The 1975 season was his best athletically: he ran a personal best of 10.1 seconds for the 100 m and ran 45.20 seconds for the 440-yd dash. The latter time stood as the Bahamian national record for 21 years and Sands also held the national records from 100 m to 400 m at the time. He became the first person of his nation to win a gold medal at the Central American and Caribbean Championships in Athletics when he took the 400 m title at the 1975 event. He also claimed a bronze medal in the 200 m at the 1975 Pan American Games and placed fourth in the 400 m race.

Sands' second Olympic appearance followed at the 1976 Montreal Olympics and he again served as the nation's flag bearer. He was picked for the 100 m and 400 m disciplines and was a quarter-finalist over the longer distance. Sands retired from active competition in 1981.

===Administration===
Following his retirement from sprinting, Sands moved into the administrative sphere of the sport. He started this career path as public relations officer for the Bahamas Association of Athletic Associations (BAAA). He eventually rose in stature, taking on the position of vice-president of the Bahamas Olympic Committee and vice-president of the North American, Central American and Caribbean Athletic Association (2007 to 2011). He was elected president of the BAAA in 2009.

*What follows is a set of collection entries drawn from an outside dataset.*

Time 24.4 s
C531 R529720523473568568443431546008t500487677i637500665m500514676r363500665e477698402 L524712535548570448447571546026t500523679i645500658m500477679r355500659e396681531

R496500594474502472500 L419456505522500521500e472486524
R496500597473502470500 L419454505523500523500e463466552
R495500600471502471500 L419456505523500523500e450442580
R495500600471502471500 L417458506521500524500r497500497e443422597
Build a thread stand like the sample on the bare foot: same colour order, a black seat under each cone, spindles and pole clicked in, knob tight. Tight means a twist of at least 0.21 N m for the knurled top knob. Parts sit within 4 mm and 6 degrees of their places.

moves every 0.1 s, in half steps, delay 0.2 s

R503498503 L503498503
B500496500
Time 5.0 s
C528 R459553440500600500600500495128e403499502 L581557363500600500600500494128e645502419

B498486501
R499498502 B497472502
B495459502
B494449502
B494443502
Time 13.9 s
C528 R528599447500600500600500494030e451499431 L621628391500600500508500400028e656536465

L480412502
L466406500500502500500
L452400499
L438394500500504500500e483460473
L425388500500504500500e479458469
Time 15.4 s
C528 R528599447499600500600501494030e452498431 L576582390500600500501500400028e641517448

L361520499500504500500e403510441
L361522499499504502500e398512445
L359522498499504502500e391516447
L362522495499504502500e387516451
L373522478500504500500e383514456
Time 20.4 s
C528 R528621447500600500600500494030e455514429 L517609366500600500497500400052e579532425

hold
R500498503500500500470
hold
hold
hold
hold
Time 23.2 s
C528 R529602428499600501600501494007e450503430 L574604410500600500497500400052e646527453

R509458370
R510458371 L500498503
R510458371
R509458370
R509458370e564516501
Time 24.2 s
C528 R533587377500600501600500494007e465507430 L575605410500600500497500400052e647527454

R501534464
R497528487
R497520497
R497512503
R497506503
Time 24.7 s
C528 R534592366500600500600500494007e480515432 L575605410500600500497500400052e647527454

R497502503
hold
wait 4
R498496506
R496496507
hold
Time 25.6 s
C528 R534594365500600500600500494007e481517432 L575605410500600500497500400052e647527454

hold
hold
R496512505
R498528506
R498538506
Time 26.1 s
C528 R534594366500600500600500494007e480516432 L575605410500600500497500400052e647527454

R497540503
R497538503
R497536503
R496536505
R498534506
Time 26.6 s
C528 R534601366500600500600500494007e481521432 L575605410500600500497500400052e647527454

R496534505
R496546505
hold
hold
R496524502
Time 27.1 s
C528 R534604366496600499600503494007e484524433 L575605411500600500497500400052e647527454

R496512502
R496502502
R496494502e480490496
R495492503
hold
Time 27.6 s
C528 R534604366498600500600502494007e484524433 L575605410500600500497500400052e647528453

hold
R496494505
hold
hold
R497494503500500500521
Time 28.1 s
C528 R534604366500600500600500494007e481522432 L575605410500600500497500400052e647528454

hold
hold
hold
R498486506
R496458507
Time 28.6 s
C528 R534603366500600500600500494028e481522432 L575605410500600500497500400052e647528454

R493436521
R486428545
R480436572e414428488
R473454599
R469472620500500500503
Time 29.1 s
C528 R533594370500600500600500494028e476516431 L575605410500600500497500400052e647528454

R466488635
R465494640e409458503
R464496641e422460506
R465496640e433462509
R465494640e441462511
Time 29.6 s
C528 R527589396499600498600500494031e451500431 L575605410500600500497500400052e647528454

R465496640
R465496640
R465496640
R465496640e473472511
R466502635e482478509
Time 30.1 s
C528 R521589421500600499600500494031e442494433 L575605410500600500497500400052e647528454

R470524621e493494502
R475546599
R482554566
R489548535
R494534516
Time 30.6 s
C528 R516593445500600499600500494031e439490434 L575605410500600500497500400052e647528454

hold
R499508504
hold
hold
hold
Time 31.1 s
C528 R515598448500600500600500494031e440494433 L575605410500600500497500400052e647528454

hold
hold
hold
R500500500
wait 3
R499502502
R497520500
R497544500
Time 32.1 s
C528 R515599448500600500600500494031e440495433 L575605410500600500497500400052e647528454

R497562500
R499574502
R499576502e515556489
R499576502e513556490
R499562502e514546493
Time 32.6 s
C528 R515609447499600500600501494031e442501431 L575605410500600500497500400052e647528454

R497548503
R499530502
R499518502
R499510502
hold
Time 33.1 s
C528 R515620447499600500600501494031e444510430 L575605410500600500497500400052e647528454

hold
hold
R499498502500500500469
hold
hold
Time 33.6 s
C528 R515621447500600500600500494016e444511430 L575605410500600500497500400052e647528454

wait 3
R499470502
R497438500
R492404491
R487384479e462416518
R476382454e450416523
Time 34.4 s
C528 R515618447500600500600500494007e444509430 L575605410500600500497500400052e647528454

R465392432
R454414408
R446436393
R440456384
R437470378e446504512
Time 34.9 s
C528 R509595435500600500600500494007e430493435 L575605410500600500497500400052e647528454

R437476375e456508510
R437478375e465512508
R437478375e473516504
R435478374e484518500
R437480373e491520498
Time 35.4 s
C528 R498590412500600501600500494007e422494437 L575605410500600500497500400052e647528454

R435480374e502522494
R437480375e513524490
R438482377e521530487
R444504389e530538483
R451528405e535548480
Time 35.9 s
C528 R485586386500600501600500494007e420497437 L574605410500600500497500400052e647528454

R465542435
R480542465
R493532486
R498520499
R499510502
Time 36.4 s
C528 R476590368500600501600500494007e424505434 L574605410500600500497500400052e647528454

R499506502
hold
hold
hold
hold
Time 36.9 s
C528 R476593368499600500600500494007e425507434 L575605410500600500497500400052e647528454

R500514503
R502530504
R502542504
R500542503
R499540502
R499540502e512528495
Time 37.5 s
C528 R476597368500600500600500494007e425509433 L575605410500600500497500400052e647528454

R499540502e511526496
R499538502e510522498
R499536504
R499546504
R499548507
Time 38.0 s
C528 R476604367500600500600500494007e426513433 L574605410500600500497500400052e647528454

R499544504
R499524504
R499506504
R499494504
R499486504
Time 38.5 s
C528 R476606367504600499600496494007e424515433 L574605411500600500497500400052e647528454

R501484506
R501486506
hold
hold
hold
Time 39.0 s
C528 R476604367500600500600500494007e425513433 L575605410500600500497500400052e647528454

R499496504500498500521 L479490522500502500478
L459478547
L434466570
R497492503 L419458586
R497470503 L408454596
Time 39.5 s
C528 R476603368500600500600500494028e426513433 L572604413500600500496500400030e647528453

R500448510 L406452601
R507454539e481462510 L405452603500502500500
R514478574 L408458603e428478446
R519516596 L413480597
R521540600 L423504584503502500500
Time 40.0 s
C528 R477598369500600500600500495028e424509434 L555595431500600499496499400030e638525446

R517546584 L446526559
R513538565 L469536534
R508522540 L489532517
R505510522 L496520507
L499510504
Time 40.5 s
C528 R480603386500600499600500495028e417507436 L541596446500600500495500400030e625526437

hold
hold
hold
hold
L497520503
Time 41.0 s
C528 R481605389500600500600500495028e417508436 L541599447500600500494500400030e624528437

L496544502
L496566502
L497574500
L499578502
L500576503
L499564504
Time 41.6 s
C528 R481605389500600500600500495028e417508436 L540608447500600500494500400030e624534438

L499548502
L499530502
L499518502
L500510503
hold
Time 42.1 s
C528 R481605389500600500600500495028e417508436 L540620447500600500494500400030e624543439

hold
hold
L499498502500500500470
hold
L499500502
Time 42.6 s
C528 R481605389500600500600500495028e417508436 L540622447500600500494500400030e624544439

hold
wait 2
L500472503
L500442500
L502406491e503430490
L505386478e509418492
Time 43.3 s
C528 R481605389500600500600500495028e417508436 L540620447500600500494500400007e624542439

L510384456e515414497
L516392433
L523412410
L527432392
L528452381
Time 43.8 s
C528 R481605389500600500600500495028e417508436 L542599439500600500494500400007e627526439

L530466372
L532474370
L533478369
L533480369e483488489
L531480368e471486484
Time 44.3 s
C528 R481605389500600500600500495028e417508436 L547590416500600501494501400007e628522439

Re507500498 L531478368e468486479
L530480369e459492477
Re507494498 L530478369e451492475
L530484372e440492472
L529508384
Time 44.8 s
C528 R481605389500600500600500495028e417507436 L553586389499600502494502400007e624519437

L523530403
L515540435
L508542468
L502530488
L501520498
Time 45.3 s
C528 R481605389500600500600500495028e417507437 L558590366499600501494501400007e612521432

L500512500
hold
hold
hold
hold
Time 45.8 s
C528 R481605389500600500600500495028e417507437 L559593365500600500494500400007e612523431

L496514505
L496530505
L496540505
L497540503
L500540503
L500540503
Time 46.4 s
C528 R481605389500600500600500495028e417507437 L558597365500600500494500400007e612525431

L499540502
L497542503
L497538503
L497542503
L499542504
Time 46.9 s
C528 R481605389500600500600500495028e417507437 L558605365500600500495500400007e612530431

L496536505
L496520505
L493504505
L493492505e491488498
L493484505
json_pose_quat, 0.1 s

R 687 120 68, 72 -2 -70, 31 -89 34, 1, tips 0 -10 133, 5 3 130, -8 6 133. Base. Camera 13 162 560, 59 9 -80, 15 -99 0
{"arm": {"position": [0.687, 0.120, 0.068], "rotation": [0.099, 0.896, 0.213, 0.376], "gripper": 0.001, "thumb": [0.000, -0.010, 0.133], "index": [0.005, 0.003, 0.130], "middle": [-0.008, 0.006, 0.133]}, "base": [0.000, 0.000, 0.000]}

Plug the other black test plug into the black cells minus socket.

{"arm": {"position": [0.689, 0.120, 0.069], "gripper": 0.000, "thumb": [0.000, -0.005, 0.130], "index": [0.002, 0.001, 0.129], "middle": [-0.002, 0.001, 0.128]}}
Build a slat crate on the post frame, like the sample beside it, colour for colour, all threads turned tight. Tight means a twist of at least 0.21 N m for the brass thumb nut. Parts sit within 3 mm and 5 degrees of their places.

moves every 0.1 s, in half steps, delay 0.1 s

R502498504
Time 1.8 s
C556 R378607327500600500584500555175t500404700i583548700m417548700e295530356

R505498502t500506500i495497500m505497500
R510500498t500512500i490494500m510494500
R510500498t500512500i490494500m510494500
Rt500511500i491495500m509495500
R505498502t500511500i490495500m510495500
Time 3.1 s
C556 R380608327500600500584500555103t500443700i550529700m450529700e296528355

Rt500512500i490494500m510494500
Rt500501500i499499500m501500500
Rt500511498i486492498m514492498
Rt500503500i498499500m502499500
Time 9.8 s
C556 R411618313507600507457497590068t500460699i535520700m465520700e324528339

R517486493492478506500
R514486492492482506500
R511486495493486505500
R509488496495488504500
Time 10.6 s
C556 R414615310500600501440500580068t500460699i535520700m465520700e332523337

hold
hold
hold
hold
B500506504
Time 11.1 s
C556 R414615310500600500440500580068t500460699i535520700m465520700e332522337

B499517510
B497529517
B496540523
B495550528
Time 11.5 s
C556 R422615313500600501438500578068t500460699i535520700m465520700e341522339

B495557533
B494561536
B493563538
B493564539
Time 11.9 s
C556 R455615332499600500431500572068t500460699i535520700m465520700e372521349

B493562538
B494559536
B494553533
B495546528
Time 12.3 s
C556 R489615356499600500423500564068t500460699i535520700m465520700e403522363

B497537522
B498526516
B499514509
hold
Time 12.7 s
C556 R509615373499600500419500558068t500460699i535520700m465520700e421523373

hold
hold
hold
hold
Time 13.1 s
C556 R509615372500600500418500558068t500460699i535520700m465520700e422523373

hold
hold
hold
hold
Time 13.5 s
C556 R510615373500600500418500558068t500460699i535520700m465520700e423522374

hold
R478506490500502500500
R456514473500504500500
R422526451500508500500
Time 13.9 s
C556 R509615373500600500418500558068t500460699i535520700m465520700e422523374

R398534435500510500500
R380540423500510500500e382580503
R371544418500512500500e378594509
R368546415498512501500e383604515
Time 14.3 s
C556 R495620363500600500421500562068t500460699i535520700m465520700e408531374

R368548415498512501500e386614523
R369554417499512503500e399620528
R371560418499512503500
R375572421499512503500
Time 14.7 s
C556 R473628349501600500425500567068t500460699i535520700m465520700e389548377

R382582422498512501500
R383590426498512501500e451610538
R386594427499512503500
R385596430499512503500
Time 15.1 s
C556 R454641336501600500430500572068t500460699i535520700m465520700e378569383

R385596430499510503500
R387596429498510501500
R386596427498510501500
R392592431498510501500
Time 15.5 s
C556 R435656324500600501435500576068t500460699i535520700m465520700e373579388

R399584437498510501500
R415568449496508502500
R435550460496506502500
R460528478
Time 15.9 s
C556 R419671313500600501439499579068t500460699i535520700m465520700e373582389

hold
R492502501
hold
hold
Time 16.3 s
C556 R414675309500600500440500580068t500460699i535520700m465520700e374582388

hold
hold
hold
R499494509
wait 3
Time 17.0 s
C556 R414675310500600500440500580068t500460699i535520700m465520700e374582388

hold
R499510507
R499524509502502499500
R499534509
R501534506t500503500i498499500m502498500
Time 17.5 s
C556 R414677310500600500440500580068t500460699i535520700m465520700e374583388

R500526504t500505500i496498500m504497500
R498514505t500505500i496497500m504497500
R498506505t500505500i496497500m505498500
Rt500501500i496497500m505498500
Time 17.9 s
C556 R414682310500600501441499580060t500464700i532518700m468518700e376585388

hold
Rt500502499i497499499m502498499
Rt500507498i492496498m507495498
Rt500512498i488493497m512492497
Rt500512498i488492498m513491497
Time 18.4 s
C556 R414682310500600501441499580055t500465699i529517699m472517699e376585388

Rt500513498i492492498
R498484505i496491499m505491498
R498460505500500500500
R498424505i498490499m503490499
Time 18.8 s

In November 2012 several new, younger, members were elected to the BAAA board, including Iram Lewis and Harrison Petty and Carl Oliver. Several of the new members were excluded from the 2013 CARIFTA Games and 2014 IAAF World Relays organising committees. A vote of no confidence in all the executive board was taken at a BAAA general meeting in response. Members of the board previously voted to remove Lewis, Petty and Oliver, but the three challenged the legality of the move. The BAAA board later voted to suspend Sands as president for 30 days in November 2013. He issued a video response disputing the validity of the motion – he revealed that two groups within the BAAA had formed and each attended only their own meetings – one organised by the president, the others organised by the general secretary Oliver.